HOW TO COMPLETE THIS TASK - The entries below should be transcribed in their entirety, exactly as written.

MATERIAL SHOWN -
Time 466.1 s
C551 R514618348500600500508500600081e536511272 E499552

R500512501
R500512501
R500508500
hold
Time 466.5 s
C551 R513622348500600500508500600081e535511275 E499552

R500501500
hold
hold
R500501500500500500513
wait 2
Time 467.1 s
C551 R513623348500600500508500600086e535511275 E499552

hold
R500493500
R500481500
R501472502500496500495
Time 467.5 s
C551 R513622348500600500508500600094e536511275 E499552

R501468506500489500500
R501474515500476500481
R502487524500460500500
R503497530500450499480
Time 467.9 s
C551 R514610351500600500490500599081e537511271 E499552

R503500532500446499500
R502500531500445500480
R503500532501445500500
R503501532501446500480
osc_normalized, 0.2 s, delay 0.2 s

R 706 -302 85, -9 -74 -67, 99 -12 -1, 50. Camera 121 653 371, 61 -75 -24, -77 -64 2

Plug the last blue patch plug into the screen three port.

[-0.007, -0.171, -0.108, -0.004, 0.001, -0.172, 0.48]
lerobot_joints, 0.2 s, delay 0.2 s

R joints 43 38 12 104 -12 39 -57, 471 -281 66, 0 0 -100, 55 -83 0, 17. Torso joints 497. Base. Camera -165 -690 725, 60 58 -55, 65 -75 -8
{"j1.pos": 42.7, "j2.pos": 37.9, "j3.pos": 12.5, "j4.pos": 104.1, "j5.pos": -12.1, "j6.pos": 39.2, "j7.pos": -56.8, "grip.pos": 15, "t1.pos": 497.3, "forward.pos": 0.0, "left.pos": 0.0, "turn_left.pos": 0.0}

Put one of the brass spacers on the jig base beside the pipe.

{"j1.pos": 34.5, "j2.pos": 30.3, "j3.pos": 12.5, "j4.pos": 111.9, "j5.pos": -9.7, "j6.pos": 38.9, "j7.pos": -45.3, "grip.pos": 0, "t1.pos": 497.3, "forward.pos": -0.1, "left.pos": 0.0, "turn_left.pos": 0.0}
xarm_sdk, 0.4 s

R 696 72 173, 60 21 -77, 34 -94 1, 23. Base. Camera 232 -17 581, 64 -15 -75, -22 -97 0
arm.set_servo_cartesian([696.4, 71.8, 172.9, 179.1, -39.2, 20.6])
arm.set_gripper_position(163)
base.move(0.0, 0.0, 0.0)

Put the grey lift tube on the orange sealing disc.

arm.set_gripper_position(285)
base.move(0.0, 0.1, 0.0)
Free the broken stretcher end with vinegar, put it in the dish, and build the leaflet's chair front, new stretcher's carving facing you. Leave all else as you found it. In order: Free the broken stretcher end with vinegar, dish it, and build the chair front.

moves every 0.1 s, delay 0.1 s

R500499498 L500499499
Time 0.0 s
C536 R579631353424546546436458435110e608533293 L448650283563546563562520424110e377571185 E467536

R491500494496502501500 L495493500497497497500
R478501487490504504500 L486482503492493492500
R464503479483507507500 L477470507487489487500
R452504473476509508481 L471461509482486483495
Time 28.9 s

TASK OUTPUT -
Time 466.1 s
C551 R514618348500600500508500600081e536511272 E499552

R500512501
R500512501
R500508500
hold
Time 466.5 s
C551 R513622348500600500508500600081e535511275 E499552

R500501500
hold
hold
R500501500500500500513
wait 2
Time 467.1 s
C551 R513623348500600500508500600086e535511275 E499552

hold
R500493500
R500481500
R501472502500496500495
Time 467.5 s
C551 R513622348500600500508500600094e536511275 E499552

R501468506500489500500
R501474515500476500481
R502487524500460500500
R503497530500450499480
Time 467.9 s
C551 R514610351500600500490500599081e537511271 E499552

R503500532500446499500
R502500531500445500480
R503500532501445500500
R503501532501446500480
osc_normalized, 0.2 s, delay 0.2 s

R 706 -302 85, -9 -74 -67, 99 -12 -1, 50. Camera 121 653 371, 61 -75 -24, -77 -64 2

Plug the last blue patch plug into the screen three port.

[-0.007, -0.171, -0.108, -0.004, 0.001, -0.172, 0.48]
lerobot_joints, 0.2 s, delay 0.2 s

R joints 43 38 12 104 -12 39 -57, 471 -281 66, 0 0 -100, 55 -83 0, 17. Torso joints 497. Base. Camera -165 -690 725, 60 58 -55, 65 -75 -8
{"j1.pos": 42.7, "j2.pos": 37.9, "j3.pos": 12.5, "j4.pos": 104.1, "j5.pos": -12.1, "j6.pos": 39.2, "j7.pos": -56.8, "grip.pos": 15, "t1.pos": 497.3, "forward.pos": 0.0, "left.pos": 0.0, "turn_left.pos": 0.0}

Put one of the brass spacers on the jig base beside the pipe.

{"j1.pos": 34.5, "j2.pos": 30.3, "j3.pos": 12.5, "j4.pos": 111.9, "j5.pos": -9.7, "j6.pos": 38.9, "j7.pos": -45.3, "grip.pos": 0, "t1.pos": 497.3, "forward.pos": -0.1, "left.pos": 0.0, "turn_left.pos": 0.0}
xarm_sdk, 0.4 s

R 696 72 173, 60 21 -77, 34 -94 1, 23. Base. Camera 232 -17 581, 64 -15 -75, -22 -97 0
arm.set_servo_cartesian([696.4, 71.8, 172.9, 179.1, -39.2, 20.6])
arm.set_gripper_position(163)
base.move(0.0, 0.0, 0.0)

Put the grey lift tube on the orange sealing disc.

arm.set_gripper_position(285)
base.move(0.0, 0.1, 0.0)
Free the broken stretcher end with vinegar, put it in the dish, and build the leaflet's chair front, new stretcher's carving facing you. Leave all else as you found it. In order: Free the broken stretcher end with vinegar, dish it, and build the chair front.

moves every 0.1 s, delay 0.1 s

R500499498 L500499499
Time 0.0 s
C536 R579631353424546546436458435110e608533293 L448650283563546563562520424110e377571185 E467536

R491500494496502501500 L495493500497497497500
R478501487490504504500 L486482503492493492500
R464503479483507507500 L477470507487489487500
R452504473476509508481 L471461509482486483495
Time 28.9 s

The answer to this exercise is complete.